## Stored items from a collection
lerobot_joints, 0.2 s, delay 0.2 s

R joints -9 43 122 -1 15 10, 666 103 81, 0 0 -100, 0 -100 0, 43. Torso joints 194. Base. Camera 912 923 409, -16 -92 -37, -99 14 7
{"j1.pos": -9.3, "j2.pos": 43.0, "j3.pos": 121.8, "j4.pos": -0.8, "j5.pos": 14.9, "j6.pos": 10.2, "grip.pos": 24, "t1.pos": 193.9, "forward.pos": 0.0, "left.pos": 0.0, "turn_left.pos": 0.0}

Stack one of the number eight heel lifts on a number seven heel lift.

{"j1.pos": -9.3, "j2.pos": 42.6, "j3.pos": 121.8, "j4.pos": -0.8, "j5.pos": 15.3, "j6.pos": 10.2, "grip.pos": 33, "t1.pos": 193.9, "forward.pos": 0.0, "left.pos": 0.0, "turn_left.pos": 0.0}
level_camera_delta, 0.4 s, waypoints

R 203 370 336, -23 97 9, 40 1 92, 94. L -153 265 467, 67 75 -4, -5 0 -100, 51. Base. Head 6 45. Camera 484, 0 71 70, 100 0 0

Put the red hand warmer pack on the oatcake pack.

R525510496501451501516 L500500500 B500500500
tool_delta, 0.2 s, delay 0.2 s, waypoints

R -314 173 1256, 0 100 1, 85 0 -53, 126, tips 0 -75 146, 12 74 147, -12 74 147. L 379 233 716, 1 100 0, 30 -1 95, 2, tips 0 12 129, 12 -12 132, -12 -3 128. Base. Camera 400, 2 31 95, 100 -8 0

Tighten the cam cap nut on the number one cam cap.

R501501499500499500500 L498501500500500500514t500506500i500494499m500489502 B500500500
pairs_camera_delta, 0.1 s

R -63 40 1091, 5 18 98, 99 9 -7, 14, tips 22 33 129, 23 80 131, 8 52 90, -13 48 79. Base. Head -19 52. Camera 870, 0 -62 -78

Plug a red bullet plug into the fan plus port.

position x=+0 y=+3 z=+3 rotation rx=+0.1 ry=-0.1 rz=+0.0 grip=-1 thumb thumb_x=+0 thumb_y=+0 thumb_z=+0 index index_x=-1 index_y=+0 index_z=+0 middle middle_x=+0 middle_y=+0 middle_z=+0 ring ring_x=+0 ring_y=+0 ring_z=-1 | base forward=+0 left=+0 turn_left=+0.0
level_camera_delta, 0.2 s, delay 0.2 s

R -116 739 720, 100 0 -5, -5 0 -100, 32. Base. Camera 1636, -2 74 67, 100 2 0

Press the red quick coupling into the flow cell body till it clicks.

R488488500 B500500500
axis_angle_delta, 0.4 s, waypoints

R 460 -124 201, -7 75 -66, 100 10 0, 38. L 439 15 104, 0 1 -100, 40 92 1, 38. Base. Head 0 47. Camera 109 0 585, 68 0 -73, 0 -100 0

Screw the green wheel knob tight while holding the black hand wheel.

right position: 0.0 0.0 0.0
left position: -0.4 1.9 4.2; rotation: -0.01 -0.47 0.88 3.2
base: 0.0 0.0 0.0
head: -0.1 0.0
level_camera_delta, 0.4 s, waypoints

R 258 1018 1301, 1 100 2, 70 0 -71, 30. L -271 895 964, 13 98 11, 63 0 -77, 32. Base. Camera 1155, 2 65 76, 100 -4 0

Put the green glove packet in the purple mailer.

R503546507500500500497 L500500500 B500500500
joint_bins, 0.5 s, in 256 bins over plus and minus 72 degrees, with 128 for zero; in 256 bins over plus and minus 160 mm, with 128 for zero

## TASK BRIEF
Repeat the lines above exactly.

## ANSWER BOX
lerobot_joints, 0.2 s, delay 0.2 s

R joints -9 43 122 -1 15 10, 666 103 81, 0 0 -100, 0 -100 0, 43. Torso joints 194. Base. Camera 912 923 409, -16 -92 -37, -99 14 7
{"j1.pos": -9.3, "j2.pos": 43.0, "j3.pos": 121.8, "j4.pos": -0.8, "j5.pos": 14.9, "j6.pos": 10.2, "grip.pos": 24, "t1.pos": 193.9, "forward.pos": 0.0, "left.pos": 0.0, "turn_left.pos": 0.0}

Stack one of the number eight heel lifts on a number seven heel lift.

{"j1.pos": -9.3, "j2.pos": 42.6, "j3.pos": 121.8, "j4.pos": -0.8, "j5.pos": 15.3, "j6.pos": 10.2, "grip.pos": 33, "t1.pos": 193.9, "forward.pos": 0.0, "left.pos": 0.0, "turn_left.pos": 0.0}
level_camera_delta, 0.4 s, waypoints

R 203 370 336, -23 97 9, 40 1 92, 94. L -153 265 467, 67 75 -4, -5 0 -100, 51. Base. Head 6 45. Camera 484, 0 71 70, 100 0 0

Put the red hand warmer pack on the oatcake pack.

R525510496501451501516 L500500500 B500500500
tool_delta, 0.2 s, delay 0.2 s, waypoints

R -314 173 1256, 0 100 1, 85 0 -53, 126, tips 0 -75 146, 12 74 147, -12 74 147. L 379 233 716, 1 100 0, 30 -1 95, 2, tips 0 12 129, 12 -12 132, -12 -3 128. Base. Camera 400, 2 31 95, 100 -8 0

Tighten the cam cap nut on the number one cam cap.

R501501499500499500500 L498501500500500500514t500506500i500494499m500489502 B500500500
pairs_camera_delta, 0.1 s

R -63 40 1091, 5 18 98, 99 9 -7, 14, tips 22 33 129, 23 80 131, 8 52 90, -13 48 79. Base. Head -19 52. Camera 870, 0 -62 -78

Plug a red bullet plug into the fan plus port.

position x=+0 y=+3 z=+3 rotation rx=+0.1 ry=-0.1 rz=+0.0 grip=-1 thumb thumb_x=+0 thumb_y=+0 thumb_z=+0 index index_x=-1 index_y=+0 index_z=+0 middle middle_x=+0 middle_y=+0 middle_z=+0 ring ring_x=+0 ring_y=+0 ring_z=-1 | base forward=+0 left=+0 turn_left=+0.0
level_camera_delta, 0.2 s, delay 0.2 s

R -116 739 720, 100 0 -5, -5 0 -100, 32. Base. Camera 1636, -2 74 67, 100 2 0

Press the red quick coupling into the flow cell body till it clicks.

R488488500 B500500500
axis_angle_delta, 0.4 s, waypoints

R 460 -124 201, -7 75 -66, 100 10 0, 38. L 439 15 104, 0 1 -100, 40 92 1, 38. Base. Head 0 47. Camera 109 0 585, 68 0 -73, 0 -100 0

Screw the green wheel knob tight while holding the black hand wheel.

right position: 0.0 0.0 0.0
left position: -0.4 1.9 4.2; rotation: -0.01 -0.47 0.88 3.2
base: 0.0 0.0 0.0
head: -0.1 0.0
level_camera_delta, 0.4 s, waypoints

R 258 1018 1301, 1 100 2, 70 0 -71, 30. L -271 895 964, 13 98 11, 63 0 -77, 32. Base. Camera 1155, 2 65 76, 100 -4 0

Put the green glove packet in the purple mailer.

R503546507500500500497 L500500500 B500500500
joint_bins, 0.5 s, in 256 bins over plus and minus 72 degrees, with 128 for zero; in 256 bins over plus and minus 160 mm, with 128 for zero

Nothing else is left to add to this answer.